A method for noise estimation using mean square cross-prediction error (MSCPE) for speech enhancement was designed by Wu et al. [22]. They experimented the feasibility of noise extraction from noisy speech, and presented a two-stage approach for speech enhancement. The MSCPE-based blind source extraction algorithm was utilized to extract the additive noise from the noisy speech signal in the first stage. After that, a modified spectral subtraction and a modified Wiener filter approach were designed to extract the speech signal in the second stage, where all the frequency spectra of the extracted noise were utilized. Theoretical justification showed that the MSCPE-based algorithm can extract the desired signal from mixed sources. Experimental results showed that the averaged correlation coefficient between the extracted noise and the original additive noise are beyond 85% for Gaussian noise and beyond 75% for real-world noise at signal-to-noise ratio (SNR) = 0 dB, and the designed speech enhancement approaches performed better than conventional methods, such as spectral subtraction and Wiener filter.

Yang et al. [23] proposed the first VLSI design enabling high-throughput data detection in single-carrier frequency-division multiple access-based large-scale multiple-input multiple-output (MIMO) systems. Large-scale (or massive) MIMO is expected to be one of the key technologies in next-generation multi-user cellular systems based on the upcoming 3GPP LTE Release 12 standard, for example. They proposed a new approximate matrix inversion algorithm relying on a Neumann series expansion, which substantially reduces the complexity of linear data detection. They analyzed the associated error, and compared its performance and complexity to those of an exact linear detector. They presented corresponding VLSI architectures, which perform exact and approximate soft-output detection for large-scale MIMO systems with various antenna/user configurations. The reference implementation results for a Xilinx Virtex-7 XC7VX980T FPGA show that their designs are able to achieve >600 Mb/s for a 128-antenna, 8-user 3GPP LTE-based large-scale MIMO system. They finally provided a performance/complexity trade-off comparison using the presented FPGA designs, which revealed that the detector circuit of choice is determined by the ratio between BS antennas and users, as well as the desired error-rate performance.
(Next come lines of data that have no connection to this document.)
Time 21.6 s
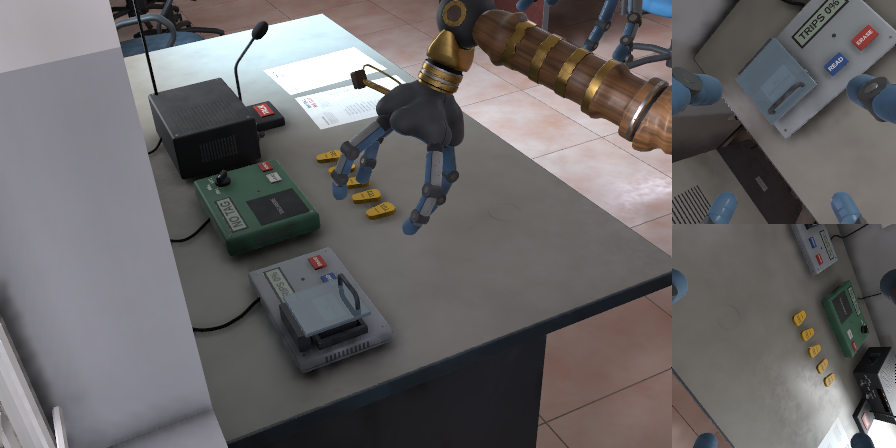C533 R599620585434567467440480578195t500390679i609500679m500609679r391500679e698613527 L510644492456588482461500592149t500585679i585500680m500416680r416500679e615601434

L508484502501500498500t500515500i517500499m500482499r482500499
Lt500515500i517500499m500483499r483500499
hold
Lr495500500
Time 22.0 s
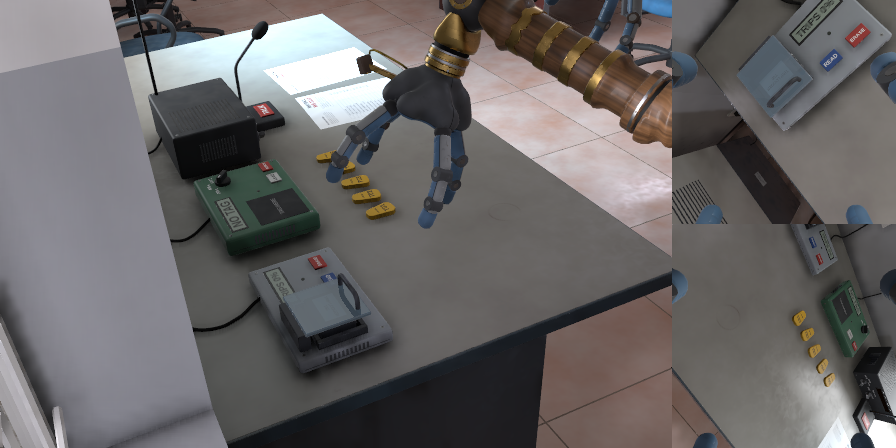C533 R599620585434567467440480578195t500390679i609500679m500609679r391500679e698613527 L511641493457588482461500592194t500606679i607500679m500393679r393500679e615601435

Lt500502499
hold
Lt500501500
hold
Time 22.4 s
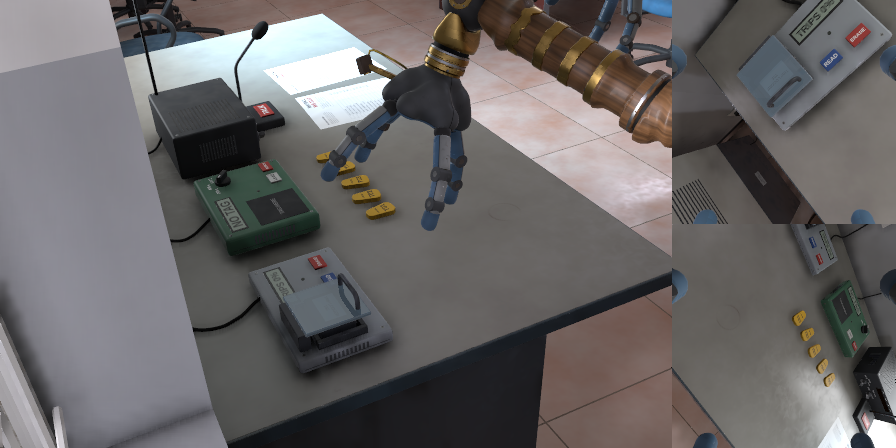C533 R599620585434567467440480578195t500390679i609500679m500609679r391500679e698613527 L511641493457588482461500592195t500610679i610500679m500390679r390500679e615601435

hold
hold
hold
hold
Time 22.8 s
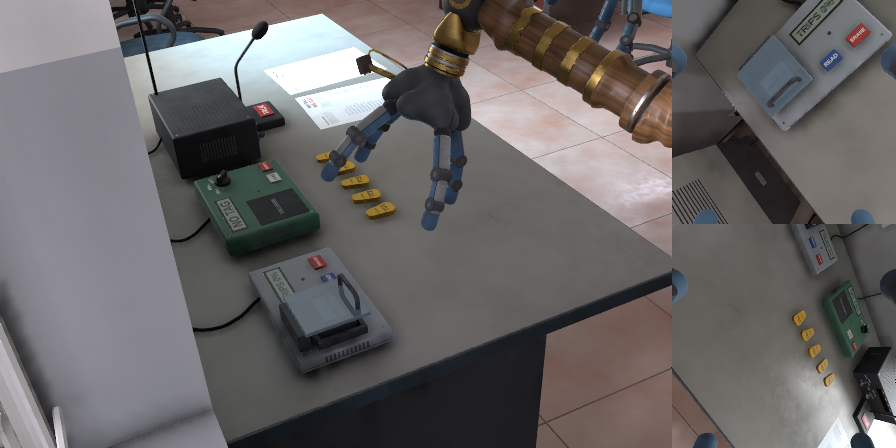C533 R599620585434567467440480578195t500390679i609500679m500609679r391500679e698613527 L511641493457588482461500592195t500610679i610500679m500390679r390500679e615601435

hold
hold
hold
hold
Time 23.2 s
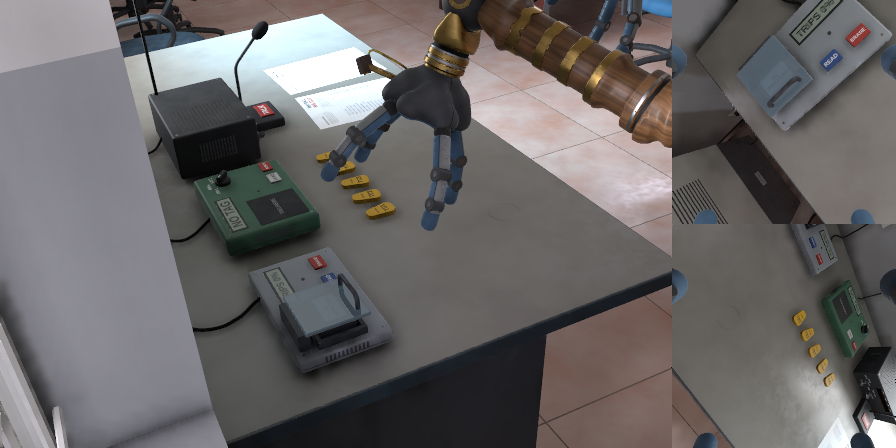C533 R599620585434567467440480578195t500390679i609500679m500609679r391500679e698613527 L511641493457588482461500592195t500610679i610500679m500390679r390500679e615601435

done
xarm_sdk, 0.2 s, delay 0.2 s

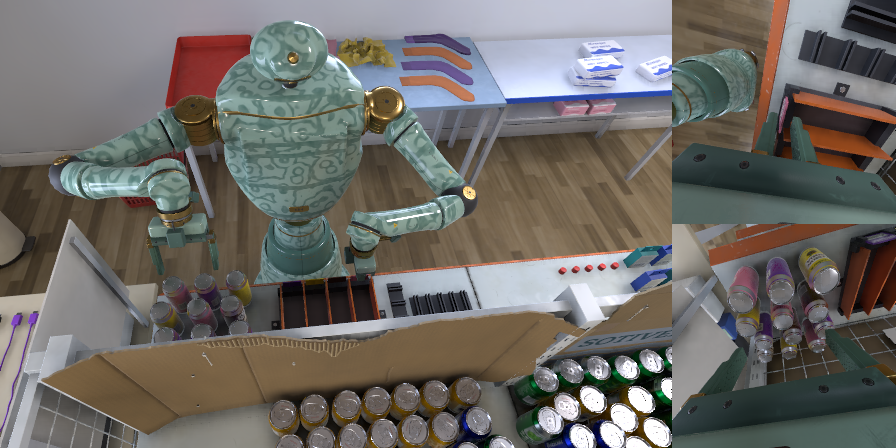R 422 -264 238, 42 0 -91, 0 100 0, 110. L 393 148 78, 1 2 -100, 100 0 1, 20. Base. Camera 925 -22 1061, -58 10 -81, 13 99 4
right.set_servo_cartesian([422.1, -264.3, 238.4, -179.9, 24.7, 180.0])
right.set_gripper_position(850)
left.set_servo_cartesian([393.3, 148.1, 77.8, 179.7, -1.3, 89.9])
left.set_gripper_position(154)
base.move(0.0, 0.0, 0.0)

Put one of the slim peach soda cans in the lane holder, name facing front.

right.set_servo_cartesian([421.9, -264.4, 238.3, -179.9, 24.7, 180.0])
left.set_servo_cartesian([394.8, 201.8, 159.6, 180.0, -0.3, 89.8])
Carvajal et al. [4] proposed a selected inversion technique to reduce the computation cost of matrix inversion for vectorless verification. Vectorless power grid verification is a practical approach for early-stage safety check without input current patterns. The power grid is usually formulated as a linear system and requires intensive matrix inversion and numerous linear programming, which is extremely time consuming for large-scale power grid verification. In their paper, the power grid is represented in the manner of a domain-decomposition approach. The locality existence among power grids is exploited to decide which blocks of matrix inversion should be computed while the remaining blocks are not necessary. The vectorless verification could be purposefully performed by this manner of selected inversion, while previous direct approaches are required to perform full matrix inversion and then discard small entries to reduce the complexity of linear programming. Meanwhile, constraint locality is proposed by them to improve the verification accuracy. In addition, a concept of quasi-Poisson block is introduced to exploit grid locality among realistic power grids, and a scheme of pad-aware partitioning is proposed to enable the selected inversion approach available for practical use. Experimental results show that their proposed approach could achieve significant speedups compared with previous approaches while still guaranteeing the quality of solution accuracy.

3 Research Methodology

For suppressing the noise signal that is combined with the speech signal, Wiener filter is adapted [5], [24]. Weiner filter plays an important role in noise suppression and enhancement by estimating the relation between the autocorrelation of the noise-affected speech signal and the noise signal. The architecture of Wiener filter includes five main processing units, which are PSD, matrix inverter, matrix subtractor, matrix multiplier, and matrix-vector multiplier. Autocorrelation is a special case of cross-correlation that computes a signal with itself [6]. This provides the relationship between the noisy and noise-free signal. Matrix inversion is an important challenge for researchers while designing any signal processing system, as it consumes a vast area and power [8].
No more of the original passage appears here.